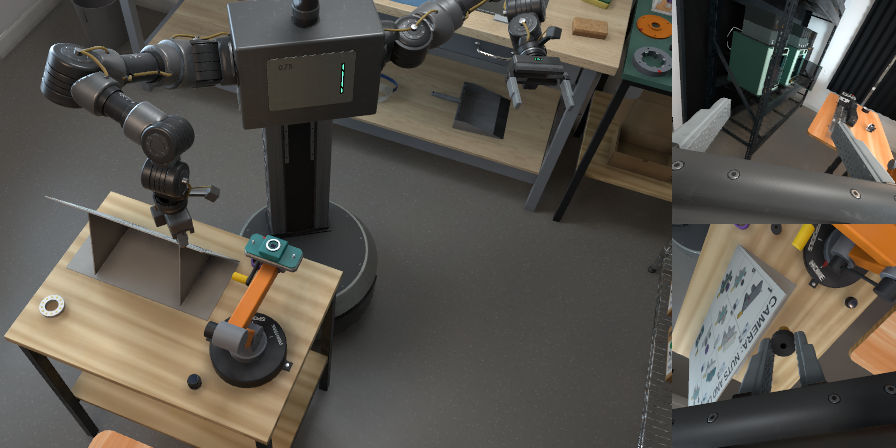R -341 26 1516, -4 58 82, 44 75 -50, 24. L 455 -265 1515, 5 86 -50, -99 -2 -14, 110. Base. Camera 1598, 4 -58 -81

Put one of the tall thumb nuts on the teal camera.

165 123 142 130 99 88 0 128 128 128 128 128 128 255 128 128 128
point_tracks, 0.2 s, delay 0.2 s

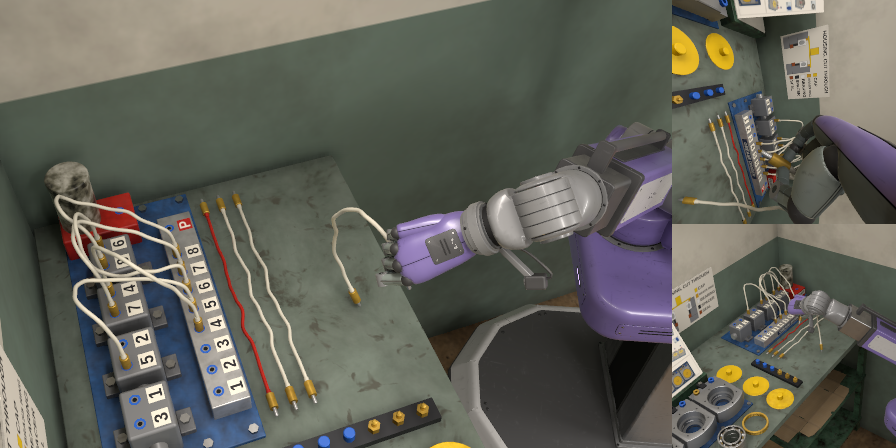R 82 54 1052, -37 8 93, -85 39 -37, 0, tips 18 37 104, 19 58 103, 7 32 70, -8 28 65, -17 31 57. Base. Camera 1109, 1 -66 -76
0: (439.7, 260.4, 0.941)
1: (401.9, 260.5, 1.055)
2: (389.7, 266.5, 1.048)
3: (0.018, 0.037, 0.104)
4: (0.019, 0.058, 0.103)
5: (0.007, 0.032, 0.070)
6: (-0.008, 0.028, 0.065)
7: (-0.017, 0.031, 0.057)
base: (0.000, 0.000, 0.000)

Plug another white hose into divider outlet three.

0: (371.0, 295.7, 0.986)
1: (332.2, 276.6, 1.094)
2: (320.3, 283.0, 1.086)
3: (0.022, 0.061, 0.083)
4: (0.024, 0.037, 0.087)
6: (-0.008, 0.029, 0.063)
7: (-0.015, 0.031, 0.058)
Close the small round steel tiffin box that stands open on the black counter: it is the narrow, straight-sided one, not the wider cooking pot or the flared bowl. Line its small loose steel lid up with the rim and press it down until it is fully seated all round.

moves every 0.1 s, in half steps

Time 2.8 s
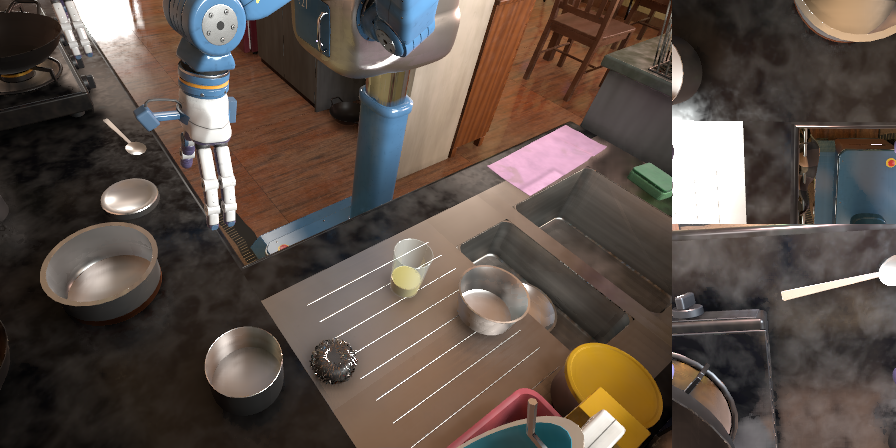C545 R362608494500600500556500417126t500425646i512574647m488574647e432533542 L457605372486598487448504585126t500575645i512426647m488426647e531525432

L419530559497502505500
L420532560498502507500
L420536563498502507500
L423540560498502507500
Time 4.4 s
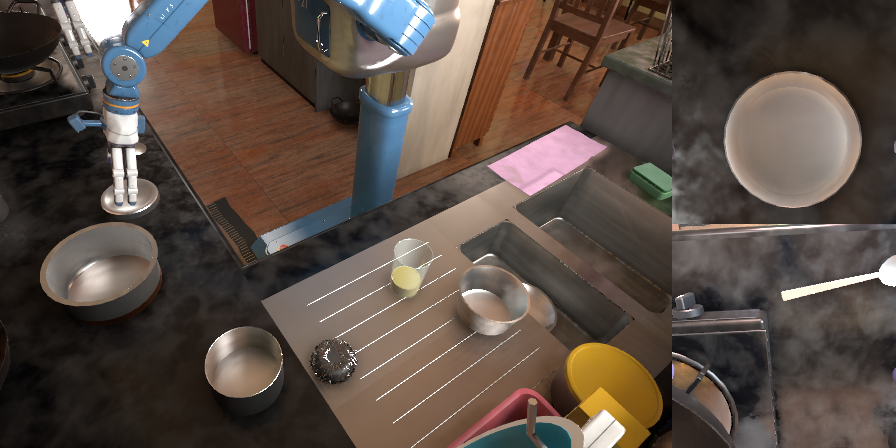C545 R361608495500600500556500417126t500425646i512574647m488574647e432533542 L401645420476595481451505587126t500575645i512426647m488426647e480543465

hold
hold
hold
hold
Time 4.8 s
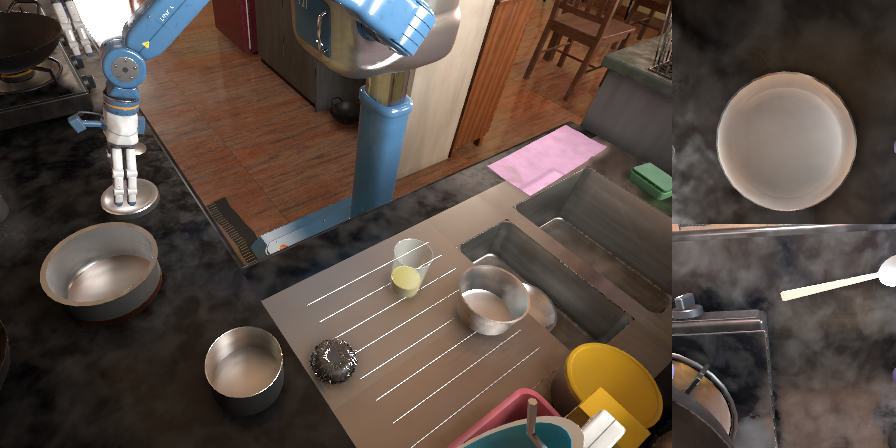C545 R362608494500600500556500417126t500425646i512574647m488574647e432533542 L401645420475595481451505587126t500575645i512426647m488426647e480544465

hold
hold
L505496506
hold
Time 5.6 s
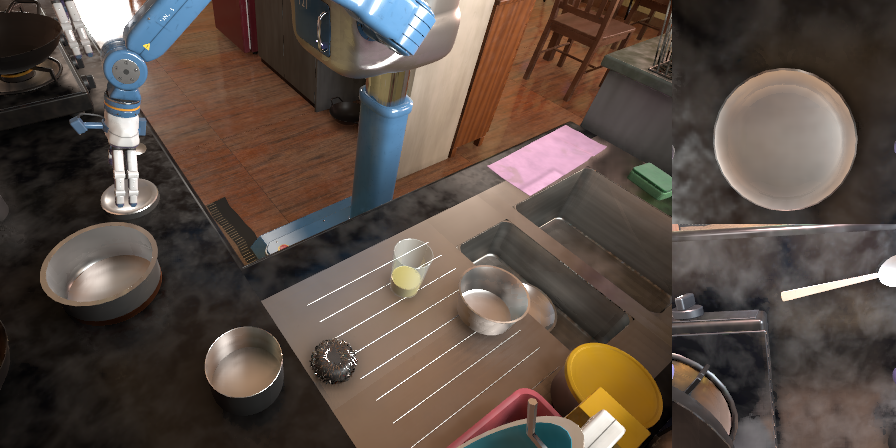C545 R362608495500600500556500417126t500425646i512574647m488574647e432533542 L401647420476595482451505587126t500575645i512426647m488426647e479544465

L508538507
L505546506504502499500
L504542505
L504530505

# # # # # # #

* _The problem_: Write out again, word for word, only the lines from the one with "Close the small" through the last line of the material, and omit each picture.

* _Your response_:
Close the small round steel tiffin box that stands open on the black counter: it is the narrow, straight-sided one, not the wider cooking pot or the flared bowl. Line its small loose steel lid up with the rim and press it down until it is fully seated all round.

moves every 0.1 s, in half steps

Time 2.8 s
C545 R362608494500600500556500417126t500425646i512574647m488574647e432533542 L457605372486598487448504585126t500575645i512426647m488426647e531525432

L419530559497502505500
L420532560498502507500
L420536563498502507500
L423540560498502507500
Time 4.4 s
C545 R361608495500600500556500417126t500425646i512574647m488574647e432533542 L401645420476595481451505587126t500575645i512426647m488426647e480543465

hold
hold
hold
hold
Time 4.8 s
C545 R362608494500600500556500417126t500425646i512574647m488574647e432533542 L401645420475595481451505587126t500575645i512426647m488426647e480544465

hold
hold
L505496506
hold
Time 5.6 s
C545 R362608495500600500556500417126t500425646i512574647m488574647e432533542 L401647420476595482451505587126t500575645i512426647m488426647e479544465

L508538507
L505546506504502499500
L504542505
L504530505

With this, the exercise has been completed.